Saturday, April 26, 2008
We have it! Well, Gabrielle does, Madeline I am unsure of. She has all the symptoms, is itchy, but I can only see just a couple of very small spots. Getting and having chicken pox has been a lesson is just how much vaccines has changed life. 20 years ago the vast majority of children got chicken pox, it was a common occurrence. Not the case now days. A couple months ago I send out e-mails to everyone I know who might possible get chicken pox and might be willing to pass it along. Early this month I heard about a family that I knew slightly that had it, the very next day I was over with another mom hoping our children would get it. Exactly 16 days later after a week of cold like symptoms, odd rashes, fevers, Gabrielle broke out in pox. During that time I was unsure of proper protocol, do I warn follow parents that my children might be contagious, stay at home, or do nothing? I choose a combo, telling some friends that we might be getting it, going out to some of our normal activities, but trying to stay away from small babies. Now Gabrielle does obviously have it so I am keeping her at home with me, but am sending Madeline out with dad. Another mom and I were chatting about this, she was been made unwelcome at her regular playgroup because her child might be getting chicken pox, I feel some pressure to keep quiet about Gabrielle because then Madeline's dance class moms will find out, it seems to be an environment where they wouldn't take so kindly to their children being exposed to chicken pox, vaccine or not.
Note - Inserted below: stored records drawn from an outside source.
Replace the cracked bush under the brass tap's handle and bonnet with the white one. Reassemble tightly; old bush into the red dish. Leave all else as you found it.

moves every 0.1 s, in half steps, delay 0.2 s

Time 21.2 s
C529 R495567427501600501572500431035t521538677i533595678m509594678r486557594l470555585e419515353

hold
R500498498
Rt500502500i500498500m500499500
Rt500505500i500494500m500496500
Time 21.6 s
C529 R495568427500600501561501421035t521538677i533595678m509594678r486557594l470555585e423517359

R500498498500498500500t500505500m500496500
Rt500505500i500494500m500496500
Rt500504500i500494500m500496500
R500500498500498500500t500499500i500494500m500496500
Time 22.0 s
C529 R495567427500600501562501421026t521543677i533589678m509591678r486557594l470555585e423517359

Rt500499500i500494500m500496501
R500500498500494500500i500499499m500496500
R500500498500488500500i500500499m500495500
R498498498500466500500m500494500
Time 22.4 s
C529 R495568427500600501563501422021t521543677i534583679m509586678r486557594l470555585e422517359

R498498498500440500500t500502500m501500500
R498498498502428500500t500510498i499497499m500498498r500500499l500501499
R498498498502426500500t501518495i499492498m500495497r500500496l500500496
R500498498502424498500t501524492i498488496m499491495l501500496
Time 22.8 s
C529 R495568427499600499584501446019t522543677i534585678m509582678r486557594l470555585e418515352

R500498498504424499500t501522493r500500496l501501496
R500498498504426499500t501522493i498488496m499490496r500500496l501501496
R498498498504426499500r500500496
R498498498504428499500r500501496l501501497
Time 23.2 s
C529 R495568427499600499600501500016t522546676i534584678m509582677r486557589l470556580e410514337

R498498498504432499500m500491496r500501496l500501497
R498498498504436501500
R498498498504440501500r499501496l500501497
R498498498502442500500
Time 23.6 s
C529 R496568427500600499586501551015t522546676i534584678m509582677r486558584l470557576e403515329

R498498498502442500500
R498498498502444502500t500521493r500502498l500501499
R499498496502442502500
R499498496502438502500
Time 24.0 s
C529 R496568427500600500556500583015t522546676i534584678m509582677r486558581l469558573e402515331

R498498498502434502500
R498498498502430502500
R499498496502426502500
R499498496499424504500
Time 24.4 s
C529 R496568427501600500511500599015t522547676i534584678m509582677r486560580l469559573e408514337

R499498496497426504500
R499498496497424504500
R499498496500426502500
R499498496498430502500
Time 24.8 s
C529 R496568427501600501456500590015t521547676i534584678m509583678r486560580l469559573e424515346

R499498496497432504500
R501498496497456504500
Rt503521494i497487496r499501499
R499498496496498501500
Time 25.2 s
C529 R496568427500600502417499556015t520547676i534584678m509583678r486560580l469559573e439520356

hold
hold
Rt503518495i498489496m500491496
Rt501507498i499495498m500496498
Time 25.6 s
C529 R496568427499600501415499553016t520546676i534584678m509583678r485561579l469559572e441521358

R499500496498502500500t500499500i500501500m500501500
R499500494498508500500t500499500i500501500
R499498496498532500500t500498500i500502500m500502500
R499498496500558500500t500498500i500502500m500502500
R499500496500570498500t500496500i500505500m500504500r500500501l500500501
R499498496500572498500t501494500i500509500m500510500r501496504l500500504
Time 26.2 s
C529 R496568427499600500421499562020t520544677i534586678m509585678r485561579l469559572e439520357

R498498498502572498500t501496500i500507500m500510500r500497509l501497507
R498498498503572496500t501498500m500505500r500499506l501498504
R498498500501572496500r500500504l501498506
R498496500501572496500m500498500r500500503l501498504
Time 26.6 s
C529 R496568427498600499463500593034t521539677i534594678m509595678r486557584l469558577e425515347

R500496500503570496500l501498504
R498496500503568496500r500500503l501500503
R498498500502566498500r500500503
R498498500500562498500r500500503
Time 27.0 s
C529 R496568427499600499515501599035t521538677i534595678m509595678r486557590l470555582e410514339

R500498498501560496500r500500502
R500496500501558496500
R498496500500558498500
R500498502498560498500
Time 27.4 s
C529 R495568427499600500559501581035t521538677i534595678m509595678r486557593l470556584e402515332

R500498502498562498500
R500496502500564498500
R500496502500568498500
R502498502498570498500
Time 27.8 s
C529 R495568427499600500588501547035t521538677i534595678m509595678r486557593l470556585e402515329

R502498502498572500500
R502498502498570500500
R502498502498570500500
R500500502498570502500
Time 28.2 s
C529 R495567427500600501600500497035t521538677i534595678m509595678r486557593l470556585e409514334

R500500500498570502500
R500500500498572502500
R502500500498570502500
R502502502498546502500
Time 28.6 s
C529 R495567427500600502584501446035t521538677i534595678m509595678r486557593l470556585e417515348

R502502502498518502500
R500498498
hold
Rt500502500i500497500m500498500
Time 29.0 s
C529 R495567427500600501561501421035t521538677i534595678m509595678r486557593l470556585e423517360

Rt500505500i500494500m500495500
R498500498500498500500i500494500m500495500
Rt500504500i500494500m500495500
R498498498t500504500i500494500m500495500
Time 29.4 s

Maybe I analyse this this much. Ever since having Gabrielle and going through all the illness and resulting health issues with her, I try not to pass illness on to others. Before Gabrielle, if Madeline had a nasty cough or a runny nose with interesting colors coming out then yes we'd stay home, but a little dry cough or clear runny nose then we'd go out. Now I don't want to take the chance of giving an illness to another child, and had the chicken pox not been much a long incubation period and recovery then I probably would of been at home during that time. Maybe if that one person that had a nasty cough had stayed home, then maybe Ryan wouldn't of gotten pertussis, maybe Gabrielle wouldn't of gotten it as a newborn, maybe she wouldn't of struggled so much in her short life.... maybe.... I think of the hell we went though, the pertussis, all the numerous colds that made it worse, the influenza, the croup, the RSV, this last nasty virus, her being on O2 for 6 months, the utter fear of her getting ill again, the inhalers that she requires now when she gets sick, I wouldn't wish any of it on anyone.